Lou Jiwei reportedly told the Chinese Economists 50 Forum, a think tank, that it would be more appropriate for a long-term investor such as CIC to plough capital into European infrastructure as part of an economic recovery than to acquire risky bonds.

His comments come less than a week after the Chinese Ministry of Commerce forecast that liquid Chinese manufacturers would lead the European investment charge in a bid to compete globally, according to Xinhua, the official news agency.
 
Speaking at the 2012 Diplomats' Economic Forum, head of the ministry's department of European affairs Sun Yongfu described Europe's competitive environment as "comparatively favourable" after earlier accusations of anti-Chinese protectionism in some European countries. 

Ministry official Mei Xinyu said the debt crisis provided favourable buying opportunities as European states began to reach out to China over the past two years.

What Xinhua described as "obsolete" infrastructure has already been a target for the sovereign wealth fund, especially in the UK.

CIC has agreed in principle to invest in a UK national infrastructure plan currently in development. A CIC subsidiary last month acquired 8.7% of UK company Thames Water.
 
China's sovereign wealth fund, like its government, has been cautious in its language, both because of domestic concern over Chinese investment in stricken European economies and because sceptics could view the emphasis on "recovering" economies as carpetbagging.

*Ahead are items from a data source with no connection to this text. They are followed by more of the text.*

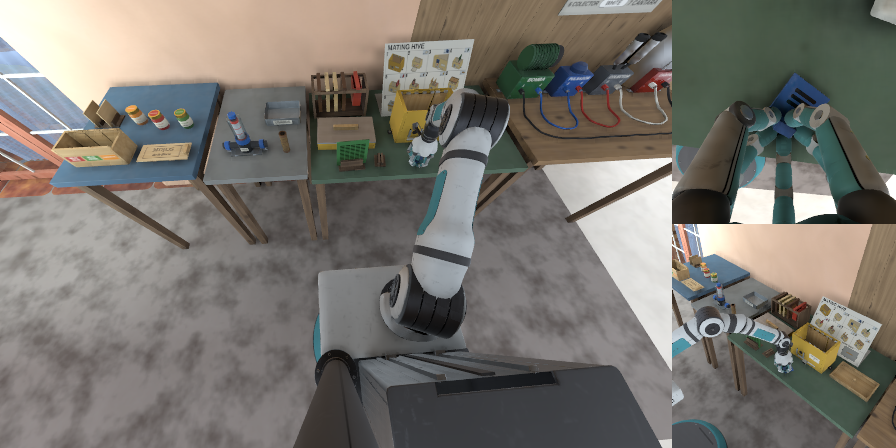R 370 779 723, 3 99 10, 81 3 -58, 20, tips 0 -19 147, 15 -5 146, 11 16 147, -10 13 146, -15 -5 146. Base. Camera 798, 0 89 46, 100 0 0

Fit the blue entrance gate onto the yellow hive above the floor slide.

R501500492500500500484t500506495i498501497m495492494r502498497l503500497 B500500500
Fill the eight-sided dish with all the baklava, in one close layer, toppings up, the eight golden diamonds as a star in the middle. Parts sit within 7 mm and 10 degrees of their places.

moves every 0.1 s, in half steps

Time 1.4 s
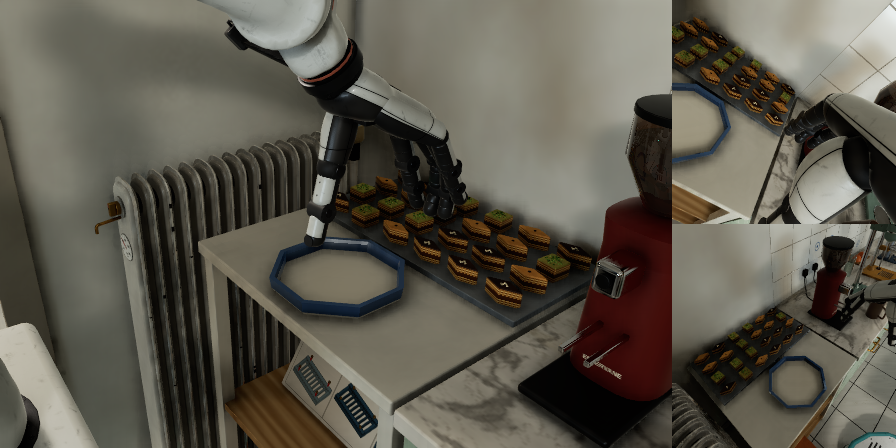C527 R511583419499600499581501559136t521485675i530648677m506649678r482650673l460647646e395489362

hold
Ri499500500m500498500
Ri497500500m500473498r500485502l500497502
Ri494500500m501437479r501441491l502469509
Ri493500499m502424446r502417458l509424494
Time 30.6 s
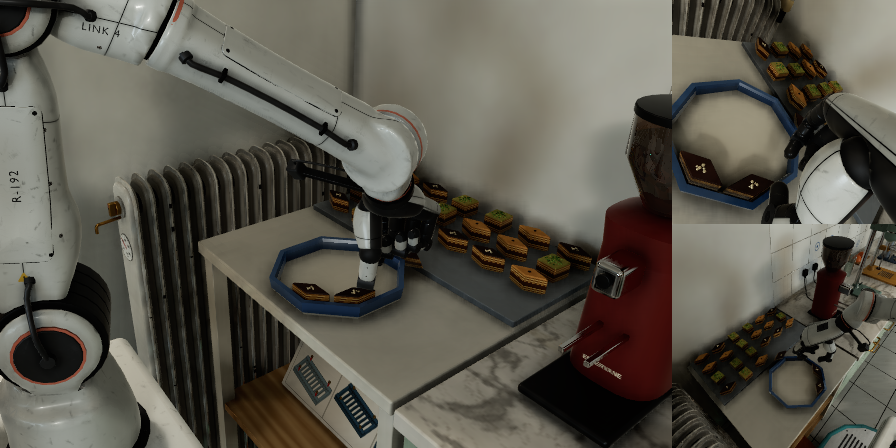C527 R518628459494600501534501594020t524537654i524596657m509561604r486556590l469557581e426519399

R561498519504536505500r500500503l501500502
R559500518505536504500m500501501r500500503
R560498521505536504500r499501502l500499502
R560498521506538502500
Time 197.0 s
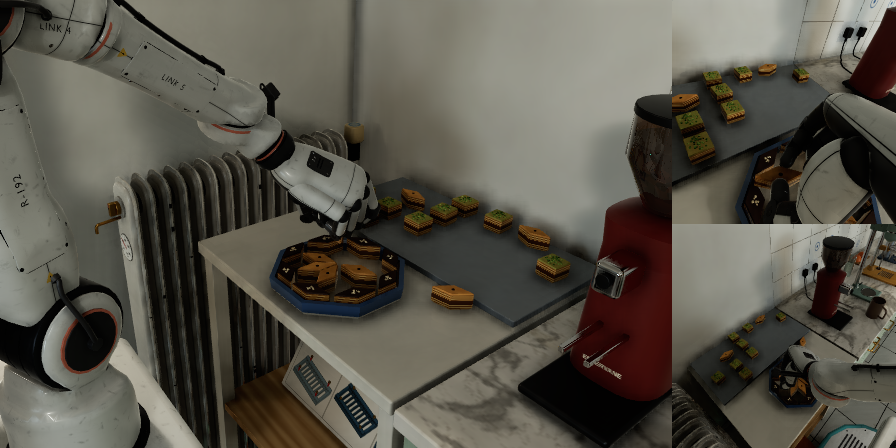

The news agency this week quoted Wen Jiaobao saying after his meeting with German chancellor Angela Merkel that he was prepared to offer rescue funds, but would not "buy" Europe - a headline that reportedly appeared on the Communist Party's own People's Daily.

In separate news, China Daily reported Friday that the People's Bank of China had acquired a stake in CIC in return for injecting $50bn into the fund.